Search code examples
pythonimagetesseract

How to detect and extract date data formats from a OCR generated text files in python


I am creating a date extractor from images using python.

After reading the images and converting it to .txt files, I am having a list of text files containing dates in it which are in different formats.

like

20-april-2019

20-04-2019

20-4-19

apr-20-2019

Apr-20-19

20Apr-2019

and so on

I want to identify and extract date data from the above text. Any idea how to do this?


Solution

  • You can use the dateparser module

    import dateparser
    print(dateparser.parse('20Apr-2019'))
    

    Gives:

    2019-04-20 00:00:00
    

    dateparser.parse returns a datetime object.

    If your text file contains other strings, and the task is to identify the dates as well as extracting them, you can use dateparser.search.

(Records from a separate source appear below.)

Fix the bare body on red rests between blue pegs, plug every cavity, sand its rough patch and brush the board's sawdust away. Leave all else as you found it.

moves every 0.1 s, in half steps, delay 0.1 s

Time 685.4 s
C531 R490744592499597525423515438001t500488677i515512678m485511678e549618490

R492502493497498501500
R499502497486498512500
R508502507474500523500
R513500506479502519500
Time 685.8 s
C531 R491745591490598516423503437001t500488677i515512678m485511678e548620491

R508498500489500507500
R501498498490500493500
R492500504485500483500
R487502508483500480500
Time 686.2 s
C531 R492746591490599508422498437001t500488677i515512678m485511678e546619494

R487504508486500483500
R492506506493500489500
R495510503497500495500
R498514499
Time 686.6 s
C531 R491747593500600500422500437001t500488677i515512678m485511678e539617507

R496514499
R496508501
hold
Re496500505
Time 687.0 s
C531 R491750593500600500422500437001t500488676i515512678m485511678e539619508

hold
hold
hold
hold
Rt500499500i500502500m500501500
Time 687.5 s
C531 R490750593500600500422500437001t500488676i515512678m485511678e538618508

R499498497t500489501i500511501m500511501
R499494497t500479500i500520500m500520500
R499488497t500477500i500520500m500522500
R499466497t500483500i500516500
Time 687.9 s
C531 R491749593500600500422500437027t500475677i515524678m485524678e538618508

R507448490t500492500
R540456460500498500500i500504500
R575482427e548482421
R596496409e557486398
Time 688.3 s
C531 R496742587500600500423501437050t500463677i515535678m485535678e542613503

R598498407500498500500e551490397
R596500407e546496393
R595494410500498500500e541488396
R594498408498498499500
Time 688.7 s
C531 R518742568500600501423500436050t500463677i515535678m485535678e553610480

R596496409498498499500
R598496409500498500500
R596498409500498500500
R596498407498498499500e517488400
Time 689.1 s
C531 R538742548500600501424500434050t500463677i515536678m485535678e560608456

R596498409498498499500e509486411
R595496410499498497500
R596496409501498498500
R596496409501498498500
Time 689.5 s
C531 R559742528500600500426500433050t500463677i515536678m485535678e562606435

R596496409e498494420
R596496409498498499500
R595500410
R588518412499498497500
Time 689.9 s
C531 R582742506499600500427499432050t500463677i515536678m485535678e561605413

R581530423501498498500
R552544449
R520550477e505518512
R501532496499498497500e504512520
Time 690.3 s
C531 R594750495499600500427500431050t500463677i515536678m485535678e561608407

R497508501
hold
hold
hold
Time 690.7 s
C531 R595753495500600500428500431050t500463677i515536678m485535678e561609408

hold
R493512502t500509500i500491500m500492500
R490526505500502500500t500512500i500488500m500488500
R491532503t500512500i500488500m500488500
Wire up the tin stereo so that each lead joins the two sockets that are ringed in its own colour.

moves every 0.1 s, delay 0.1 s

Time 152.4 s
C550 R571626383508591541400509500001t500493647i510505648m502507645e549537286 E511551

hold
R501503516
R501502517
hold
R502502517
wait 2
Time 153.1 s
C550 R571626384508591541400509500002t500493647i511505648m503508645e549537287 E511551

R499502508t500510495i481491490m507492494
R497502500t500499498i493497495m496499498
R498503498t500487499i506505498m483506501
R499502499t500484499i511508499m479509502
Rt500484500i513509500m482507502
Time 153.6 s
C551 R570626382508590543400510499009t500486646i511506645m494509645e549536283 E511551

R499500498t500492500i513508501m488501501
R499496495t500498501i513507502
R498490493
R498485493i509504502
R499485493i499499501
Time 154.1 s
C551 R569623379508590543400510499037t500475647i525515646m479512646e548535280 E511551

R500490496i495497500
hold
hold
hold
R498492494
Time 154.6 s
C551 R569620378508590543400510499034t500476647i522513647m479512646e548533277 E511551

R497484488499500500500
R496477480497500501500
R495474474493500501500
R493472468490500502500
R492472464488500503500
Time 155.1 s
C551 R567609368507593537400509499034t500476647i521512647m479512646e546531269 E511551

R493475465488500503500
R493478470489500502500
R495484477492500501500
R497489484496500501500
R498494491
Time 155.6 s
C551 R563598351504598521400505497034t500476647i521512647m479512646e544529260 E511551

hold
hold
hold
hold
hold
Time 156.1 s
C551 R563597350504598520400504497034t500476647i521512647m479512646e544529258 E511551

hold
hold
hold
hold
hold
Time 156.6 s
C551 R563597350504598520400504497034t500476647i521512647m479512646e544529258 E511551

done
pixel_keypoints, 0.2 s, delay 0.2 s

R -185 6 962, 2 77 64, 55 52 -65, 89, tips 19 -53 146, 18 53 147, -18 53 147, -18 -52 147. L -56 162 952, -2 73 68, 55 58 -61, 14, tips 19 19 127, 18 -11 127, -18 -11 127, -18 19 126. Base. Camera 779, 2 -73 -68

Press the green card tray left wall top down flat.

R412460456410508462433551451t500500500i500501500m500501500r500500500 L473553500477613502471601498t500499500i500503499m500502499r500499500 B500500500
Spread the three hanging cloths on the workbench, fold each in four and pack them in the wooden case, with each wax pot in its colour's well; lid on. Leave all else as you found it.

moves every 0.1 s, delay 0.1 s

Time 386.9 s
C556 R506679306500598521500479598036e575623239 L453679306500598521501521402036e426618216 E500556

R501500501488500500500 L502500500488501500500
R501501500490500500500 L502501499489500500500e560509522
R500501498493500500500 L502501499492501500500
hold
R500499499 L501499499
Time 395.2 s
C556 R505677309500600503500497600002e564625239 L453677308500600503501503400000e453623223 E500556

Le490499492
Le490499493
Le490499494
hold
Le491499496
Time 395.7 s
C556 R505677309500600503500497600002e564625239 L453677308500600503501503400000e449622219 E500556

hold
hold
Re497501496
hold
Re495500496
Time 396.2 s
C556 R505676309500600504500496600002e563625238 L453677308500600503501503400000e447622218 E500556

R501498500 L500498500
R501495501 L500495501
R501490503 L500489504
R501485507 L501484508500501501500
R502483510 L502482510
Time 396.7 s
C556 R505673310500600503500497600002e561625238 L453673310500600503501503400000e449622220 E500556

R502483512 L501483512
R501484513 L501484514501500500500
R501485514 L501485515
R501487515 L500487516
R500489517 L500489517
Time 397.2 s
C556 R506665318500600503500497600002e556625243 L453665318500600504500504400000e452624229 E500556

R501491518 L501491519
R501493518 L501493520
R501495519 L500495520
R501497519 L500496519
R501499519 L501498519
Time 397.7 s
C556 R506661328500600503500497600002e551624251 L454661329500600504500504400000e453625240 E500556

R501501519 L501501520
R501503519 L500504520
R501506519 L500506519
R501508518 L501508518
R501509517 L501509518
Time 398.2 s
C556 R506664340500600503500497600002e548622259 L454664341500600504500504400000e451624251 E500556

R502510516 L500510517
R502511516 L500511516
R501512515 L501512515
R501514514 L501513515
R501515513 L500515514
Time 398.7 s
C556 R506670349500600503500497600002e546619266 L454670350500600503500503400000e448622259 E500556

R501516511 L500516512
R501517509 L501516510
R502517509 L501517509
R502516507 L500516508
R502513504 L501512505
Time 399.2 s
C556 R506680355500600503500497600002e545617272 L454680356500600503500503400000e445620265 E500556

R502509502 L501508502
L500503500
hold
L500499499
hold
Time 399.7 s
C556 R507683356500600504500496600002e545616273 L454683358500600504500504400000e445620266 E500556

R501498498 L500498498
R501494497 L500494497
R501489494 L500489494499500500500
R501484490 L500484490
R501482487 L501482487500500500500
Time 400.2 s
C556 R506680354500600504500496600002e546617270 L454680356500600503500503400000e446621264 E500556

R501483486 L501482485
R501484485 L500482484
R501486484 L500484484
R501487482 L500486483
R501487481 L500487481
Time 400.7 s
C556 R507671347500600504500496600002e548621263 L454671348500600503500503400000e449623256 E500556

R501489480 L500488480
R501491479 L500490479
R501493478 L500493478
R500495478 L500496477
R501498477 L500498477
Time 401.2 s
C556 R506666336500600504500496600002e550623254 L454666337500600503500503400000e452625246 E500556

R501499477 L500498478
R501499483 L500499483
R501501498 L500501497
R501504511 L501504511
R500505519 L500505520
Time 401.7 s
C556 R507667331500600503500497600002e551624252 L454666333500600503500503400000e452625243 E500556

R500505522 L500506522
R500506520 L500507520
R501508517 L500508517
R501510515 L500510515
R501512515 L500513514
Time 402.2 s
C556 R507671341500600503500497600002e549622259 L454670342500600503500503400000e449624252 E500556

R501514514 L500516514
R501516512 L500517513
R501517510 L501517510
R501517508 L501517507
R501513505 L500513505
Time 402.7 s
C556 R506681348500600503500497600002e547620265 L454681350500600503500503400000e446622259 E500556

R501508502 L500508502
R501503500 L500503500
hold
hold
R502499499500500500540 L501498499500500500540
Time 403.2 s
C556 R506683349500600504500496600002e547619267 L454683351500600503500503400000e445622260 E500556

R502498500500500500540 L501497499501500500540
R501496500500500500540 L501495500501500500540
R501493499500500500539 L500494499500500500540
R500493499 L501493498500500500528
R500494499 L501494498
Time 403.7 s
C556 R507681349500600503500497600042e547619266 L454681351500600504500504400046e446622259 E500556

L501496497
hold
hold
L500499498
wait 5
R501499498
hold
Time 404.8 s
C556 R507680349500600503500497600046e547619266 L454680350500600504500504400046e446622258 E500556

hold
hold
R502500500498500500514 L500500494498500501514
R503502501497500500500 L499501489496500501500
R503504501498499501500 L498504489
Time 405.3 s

    from dateparser.search import search_dates
    str1 = "Whurat UDAYA FILLING STATION MATTUPATTY ROAD MUNNAR 04865230318 ORIGINAL De DD De Da ED eH DAC Da a Da Oa DC Oa DO Dt Oe 29-MAY -2019 14:02:23 INVOICE NO: 292 i VEHICLE NO: NOT ENTERED (| NOZZLE NO : 1 f PRODUCT: PETROL RATE : 75.01 INR/Ltr VOLUME: 1.33 Ltr AMOUNT: 100.00 INR ek DA DH DE DC DE DRC DC DDC cok DE DC CDC DC DE DE S.T..No : 27430268741C M.S.T. No: 27430268741V pe TE ETA CT a DD OC DRE I BOC IE DOC Thank You! Visit Again"
    print(search_dates(str1))
    

    Which gives:

    [('04865230318', datetime.datetime(1985, 6, 2, 2, 17, 11)), ('29-MAY -2019 14:02:23', datetime.datetime(2019, 5, 29, 14, 2, 23)), ('292', datetime.datetime(1900, 1, 1, 2, 9, 2)), ('100', datetime.datetime(1900, 1, 1, 1, 0)), ('ek', datetime.datetime(1900, 10, 1, 0, 0)), ('TE', datetime.datetime(1900, 7, 1, 0, 0)), ('OC', datetime.datetime(1900, 1, 1, 0, 0))]
    

    As you can see, this may need some further filtering to eliminate false positives, but it should catch most of the dates you throw at it.